Doğu ve Güneydoğu’daki 21 ilden 700 sivil toplum kuruluşunun altına imza attığı metinde, Silvan’daki olayla ilgili en küçük bir eleştiri yer almazken, batı illerinde BDP binalarına yönelik yapıldığı iddia edilen saldırılar şiddetle kınandı.
    Diyarbakır Büyükşehir Belediyesi Resepsiyon Salonu’nda daha çok BDP’ye yakın isimlerin bir araya gelerek yaptığı açıklamaya bölgede faaliyet sürdüren 699 sivil toplum kuruluşu imza attı. Açıklamayı Mazlum-Der Diyarbakır Şube sekreteri Nurettin Bozkurt okudu. Açıklamada, iktidarından muhalefete, ulusal medyadan yayınlanan haberlere kadar eleştiriler yöneltilerek, Silvan olayından sonra batı illerinde meydana gelen hadiseler kınandı. Başbakan Recep Tayyip Erdoğan’ın çatışmadan sonra ‘Bizden iyiniyet beklemesinler’ açıklamasının BDP’yi hedef haline getirildiği iddia edildi.
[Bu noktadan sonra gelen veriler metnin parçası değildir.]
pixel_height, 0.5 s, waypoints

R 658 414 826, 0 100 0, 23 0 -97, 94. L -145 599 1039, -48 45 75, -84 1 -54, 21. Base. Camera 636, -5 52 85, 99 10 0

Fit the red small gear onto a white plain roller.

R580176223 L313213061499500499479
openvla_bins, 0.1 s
Açıklamada terör örgütü PKK’ya yönelik bir eleştiri ya da çağrı yer almazken, Silvan’daki olay da kınanmadı.
    Bozkurt, 13 askerin şehit olduğu olay sonrası batı illerinde Kürtlere karşı yapılan saldırıları kınadıklarını belirterek, saldırıdan sonra acı olayın etkisiyle tüm Türkiye’nin bir anda alev topuna döndüğünü kaydetti. Bozkurt, “Cumhurbaşkanı, hükümet ve bazı muhalefet partilerini temsil eden genel başkanların açıklamaları sonrasında Türkiye’nin batı illerinde Kürtlere, parti binalarına, derneklere, hatta hiçbir siyasi mesajı olmayan sanatçılara yönelik saldırı ve linç girişimleri başladı. Bölgemize ilişkin haberlerin ve olayların tüm çıplaklığıyla ulusal medyada yer almayışını üzüntü ile izliyoruz bu yaklaşım Türkiye’nin çıkarına değil aksine ayrıştırmaya hizmet ediyor.” iddiasında bulundu.
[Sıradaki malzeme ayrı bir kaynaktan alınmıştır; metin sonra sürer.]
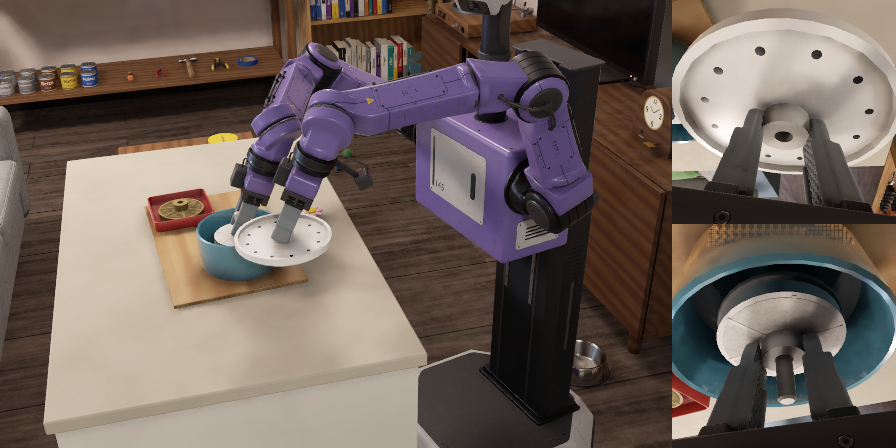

    Silvan’daki olayın oluş biçiminde bir kısım noktaların karanlıkta kaldığını, kuşkulu durumların bulunduğunu anlatan Bozkurt okuduğu açıklamada şu görüşlere yer verdi: “Gerçeğin fotoğrafının tam olarak ortaya çıkmasına yönelik bizce de paylaşılan hassasiyetlerin, en az ulusal medyada yer alan hâkim nitelendirme kadar nazara alınarak olayın araştırılması ve sonuçlarının kamuoyuyla paylaşılması gereğini ortaya koymuştur. Bu araştırmanın hiçbir etki altında kalmadan ve bilgi kirliliğine bulaşmadan salt gerçeğin aydınlatılması sonucunu doğurması, yanlı bir bakış açısı değil, objektif olmayı, ayrıca yargılama makamlarına etki edebilecek kabiliyetteki beyanlardan uzak durmayı gerekli kılmaktadır.”